The court observed that the State is duty bound to:

(a) take steps for the benefit of the tribal population

(b) to ensure that Fundamental Rights are concretised for the benefit of the tribal population

(c) to ensure that basic fundamental facilities are provided to the tribal population

(d) in light of the Directive Principles of the Constitution of India to improve the lifestyle and the condition of the tribal population, and

(e) to ensure that the tribal population improves its living standard to the extent it merges with the mainstream of the society, and becomes a part of the productive population of the State.

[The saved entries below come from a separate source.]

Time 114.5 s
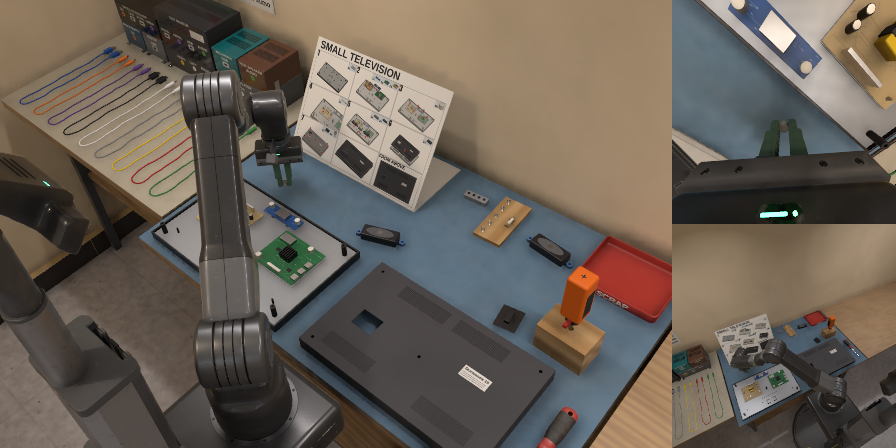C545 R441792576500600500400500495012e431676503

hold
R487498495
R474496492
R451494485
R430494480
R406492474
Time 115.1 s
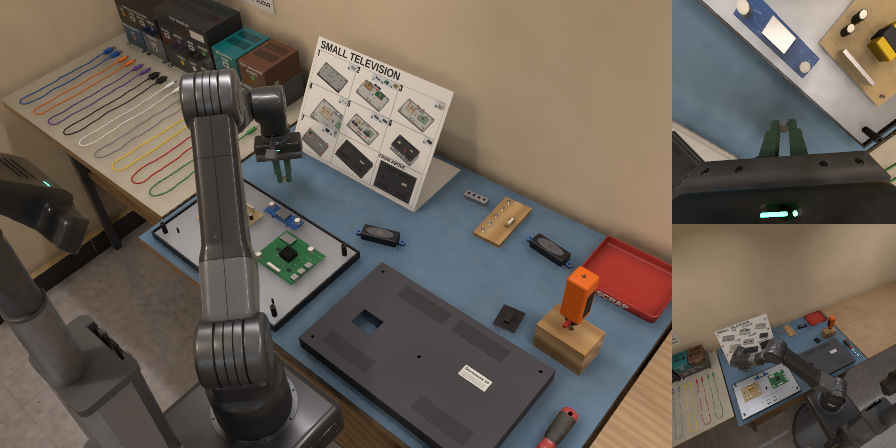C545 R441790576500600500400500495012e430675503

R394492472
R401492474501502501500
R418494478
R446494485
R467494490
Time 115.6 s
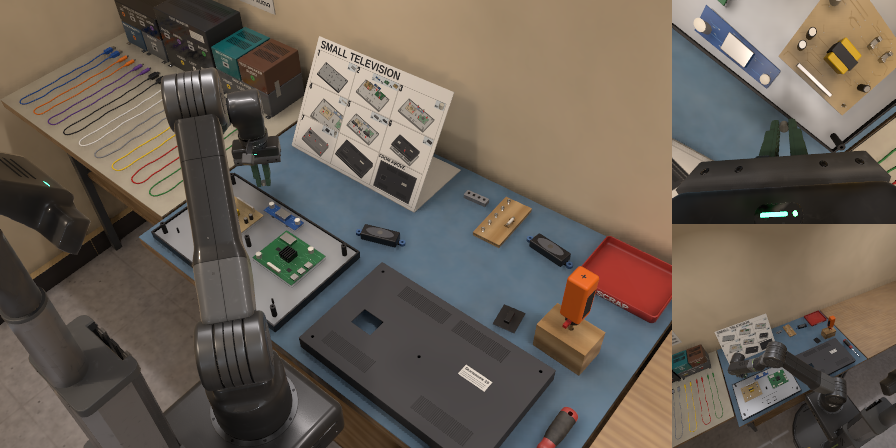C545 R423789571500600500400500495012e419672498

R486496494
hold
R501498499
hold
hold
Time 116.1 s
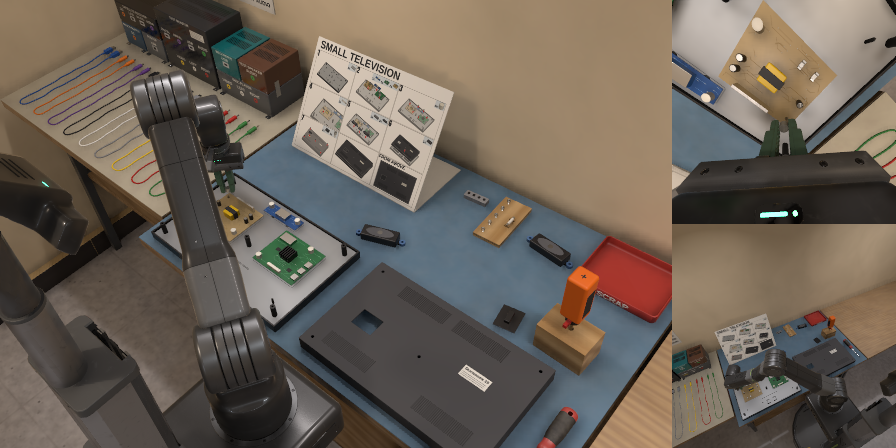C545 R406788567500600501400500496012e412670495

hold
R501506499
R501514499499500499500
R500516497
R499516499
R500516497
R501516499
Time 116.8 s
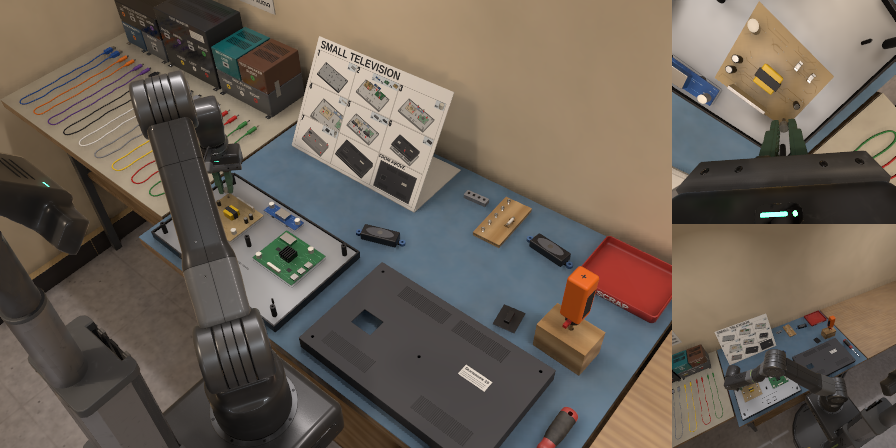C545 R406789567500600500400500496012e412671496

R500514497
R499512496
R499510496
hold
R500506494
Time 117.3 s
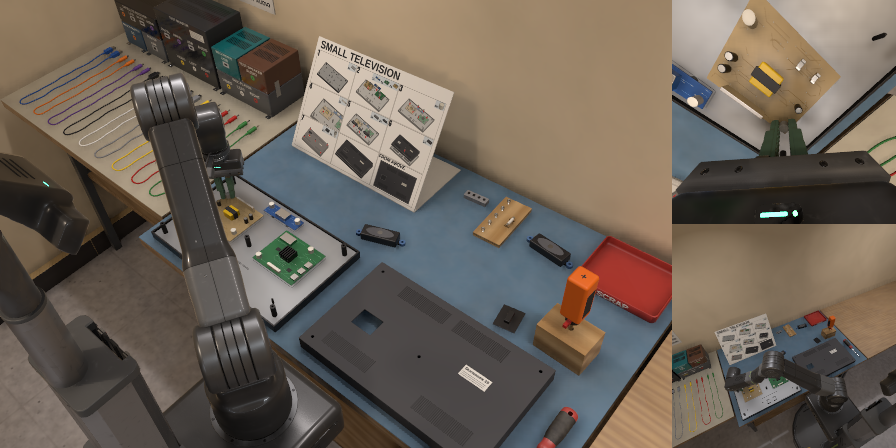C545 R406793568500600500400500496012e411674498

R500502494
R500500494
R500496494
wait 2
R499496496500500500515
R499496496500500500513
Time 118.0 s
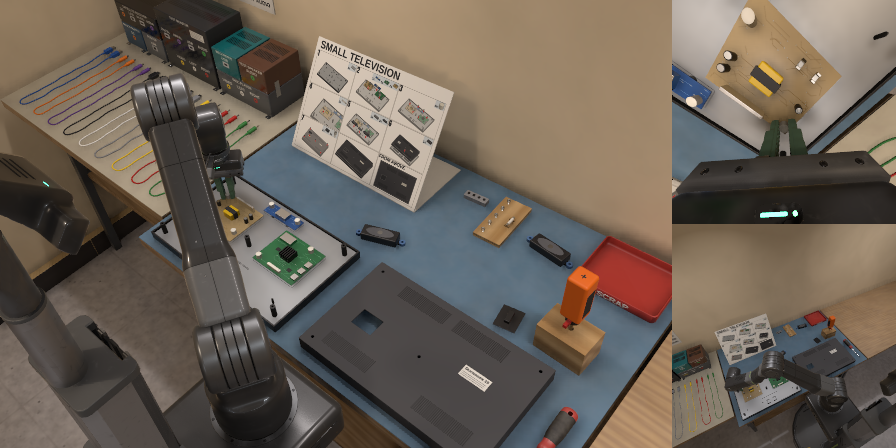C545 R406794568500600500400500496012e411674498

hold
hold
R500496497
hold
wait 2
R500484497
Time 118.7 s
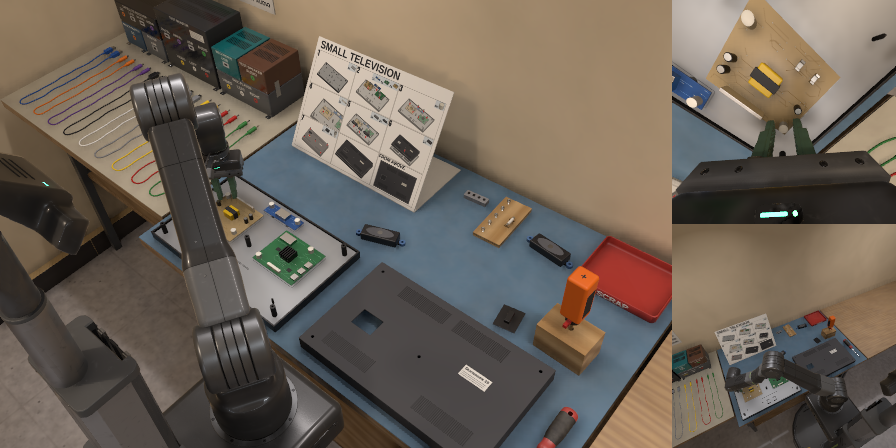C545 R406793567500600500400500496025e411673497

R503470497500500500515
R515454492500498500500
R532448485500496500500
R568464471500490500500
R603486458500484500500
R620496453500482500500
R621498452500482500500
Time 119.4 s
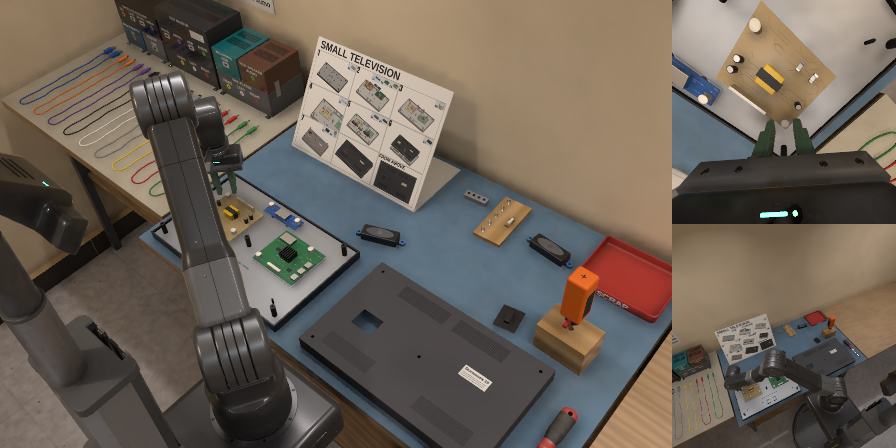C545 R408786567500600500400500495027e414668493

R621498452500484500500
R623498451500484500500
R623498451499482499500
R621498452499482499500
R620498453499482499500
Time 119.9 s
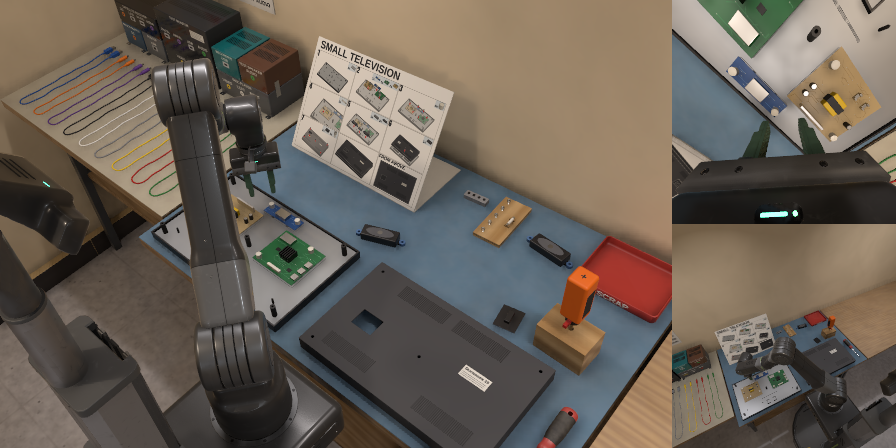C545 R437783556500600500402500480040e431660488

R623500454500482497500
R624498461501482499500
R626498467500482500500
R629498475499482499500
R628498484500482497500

The court expressed its displeasure over the functioning of the committee which was given a particular mandate by the court which was to look into and examine the difficulties faced by Van Gujjars and to resolve the same by making recommendations. The further stated that the constitution of the committee was not up to the mark, “It was certainly not expected by this Court that the Committee, so constituted, would not even have the competent persons, and competent authorities within its constitution. Moreover, it was certainly not expected that the Committee would pass the buck, and would force the petitioner to run from pillar to post in order to highlight the problems of the Van Gujjars.”

The court’s directions

The court then came down on the government for not including in the committee concerned District Magistrate(s) and the Principal Secretary, Social Welfare Department as members since the task was related to the community’s rights under the Forest Rights Act. The court, thus directed the government to re-constitute the committee and to ensure that competent authorities are included as members, otherwise it would just be a mirage and an eye wash. The court further directed that the District Magistrate of the concerned districts, the Principal Secretary, Social Welfare Department, and the Secretary, DLSA of the concerned districts to be included in the committee.

The court then gave specific directions to the committee:

·call the petitioner organisation and shall seek their views on the six points that the Committee has to examine.

·meet once every month to deliberate on the six points explicitly mentioned in the order dated October 1, 2020

·give its report to the State Government with regard to these six points within a period of three months.

·A copy of the recommendations, and the report of the Committee shall also be filed before this Court for its perusal.

Further, in order to ensure that the Committee is functioning as per the present order, the court directed the registry to list the case every month and assigned dates for the same: April 28, May 19 and June 9.